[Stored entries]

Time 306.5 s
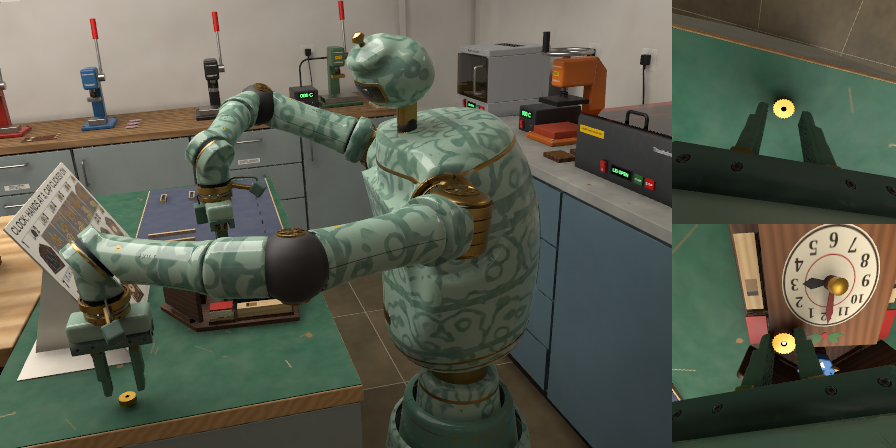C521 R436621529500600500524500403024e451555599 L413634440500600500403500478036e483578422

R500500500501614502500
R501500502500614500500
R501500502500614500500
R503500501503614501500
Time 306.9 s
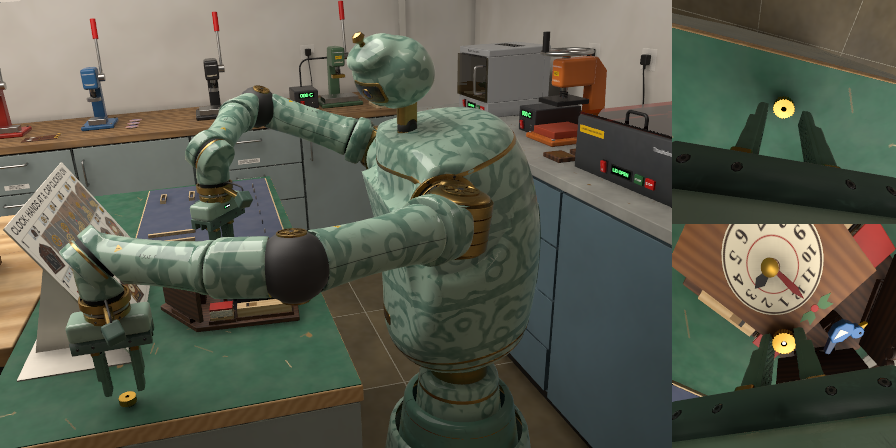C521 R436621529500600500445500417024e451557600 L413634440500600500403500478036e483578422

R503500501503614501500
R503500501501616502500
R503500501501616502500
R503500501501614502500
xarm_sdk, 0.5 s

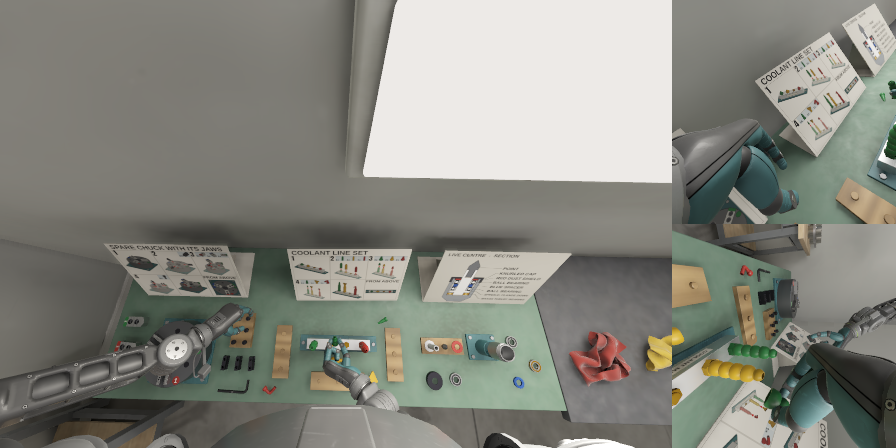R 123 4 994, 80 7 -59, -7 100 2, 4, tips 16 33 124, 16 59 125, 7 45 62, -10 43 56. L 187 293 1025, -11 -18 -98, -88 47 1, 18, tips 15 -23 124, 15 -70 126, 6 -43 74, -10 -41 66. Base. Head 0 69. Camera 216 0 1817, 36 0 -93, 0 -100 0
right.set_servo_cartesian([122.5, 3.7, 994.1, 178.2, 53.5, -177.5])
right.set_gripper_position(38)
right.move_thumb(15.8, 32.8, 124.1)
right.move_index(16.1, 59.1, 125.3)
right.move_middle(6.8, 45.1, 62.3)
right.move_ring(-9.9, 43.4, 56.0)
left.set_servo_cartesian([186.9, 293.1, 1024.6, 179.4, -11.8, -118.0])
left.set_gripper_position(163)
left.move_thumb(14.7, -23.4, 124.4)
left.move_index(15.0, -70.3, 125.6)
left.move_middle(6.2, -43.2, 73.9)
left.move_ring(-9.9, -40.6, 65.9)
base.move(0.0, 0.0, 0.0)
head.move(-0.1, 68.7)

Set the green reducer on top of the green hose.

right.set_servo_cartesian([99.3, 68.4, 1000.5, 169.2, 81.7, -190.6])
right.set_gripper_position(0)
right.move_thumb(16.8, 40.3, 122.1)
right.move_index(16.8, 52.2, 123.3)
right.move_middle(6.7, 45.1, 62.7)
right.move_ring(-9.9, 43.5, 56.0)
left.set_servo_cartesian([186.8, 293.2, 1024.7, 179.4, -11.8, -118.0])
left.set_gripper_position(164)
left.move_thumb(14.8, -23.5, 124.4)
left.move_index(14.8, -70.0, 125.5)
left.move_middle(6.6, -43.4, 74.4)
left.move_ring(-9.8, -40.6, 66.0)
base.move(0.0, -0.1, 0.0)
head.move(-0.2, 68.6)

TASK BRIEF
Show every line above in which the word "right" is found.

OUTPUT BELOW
right.set_servo_cartesian([122.5, 3.7, 994.1, 178.2, 53.5, -177.5])
right.set_gripper_position(38)
right.move_thumb(15.8, 32.8, 124.1)
right.move_index(16.1, 59.1, 125.3)
right.move_middle(6.8, 45.1, 62.3)
right.move_ring(-9.9, 43.4, 56.0)
right.set_servo_cartesian([99.3, 68.4, 1000.5, 169.2, 81.7, -190.6])
right.set_gripper_position(0)
right.move_thumb(16.8, 40.3, 122.1)
right.move_index(16.8, 52.2, 123.3)
right.move_middle(6.7, 45.1, 62.7)
right.move_ring(-9.9, 43.5, 56.0)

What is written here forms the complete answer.